Siempre sucede que en un cierto momento de la caminata ellas se sorprenden de lo tarde que se ha hecho y se apresuran a llamar a un taxi. Corren y trepan al auto rápidamente, apenas despidiéndose de Marzolini, de manera que él empieza a sospechar que las mosquitas oculten algún misterio que se descubriría si lo dejaran acompañarlas hasta su casa. Incluso cuando los sorprende una repentina lluvia durante el paseo buscan y suben atropelladamente a un taxi sin querer compartirlo. Algo esconden. Visten bien, son chicas que tienen esmerada educación, pero quizás vivan en un rancho, o en un cabaret, o quizás haya alguien esperándolas en la puerta con un látigo en la mano, algo hay.
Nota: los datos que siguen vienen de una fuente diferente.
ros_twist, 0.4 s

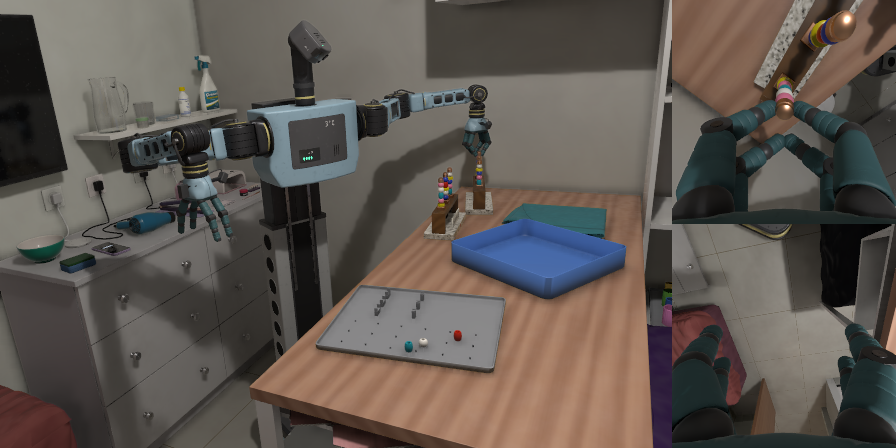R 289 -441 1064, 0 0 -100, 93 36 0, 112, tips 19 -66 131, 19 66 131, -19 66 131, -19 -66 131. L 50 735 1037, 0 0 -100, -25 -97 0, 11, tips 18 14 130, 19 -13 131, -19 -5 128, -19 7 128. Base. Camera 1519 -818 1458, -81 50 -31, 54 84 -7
Durante los paseos charlan de cosas nada íntimas, de las noticias que trajo el diario local donde Marzolini les ha dicho que trabaja como empleado administrativo, de sociopolítica menuda, de la degradación de la moral pública, la inseguridad, la inflación, cosas así, las cosas que sufrimos la gente común que no subsiste chupando la teta del Estado. Marzolini les cuenta que vive solo, que se ocupa de su casa, que no tiene televisión y le gusta leer y escuchar discos en viejos combinados. La hermosa refiere que está estudiando gerencia de empresas, y la más hermosa que se recibió de escribana pero todavía no ejerce porque se tiene que ocupar de la casa y de la mamá, que es un poco mayor y tiene sus berrinches.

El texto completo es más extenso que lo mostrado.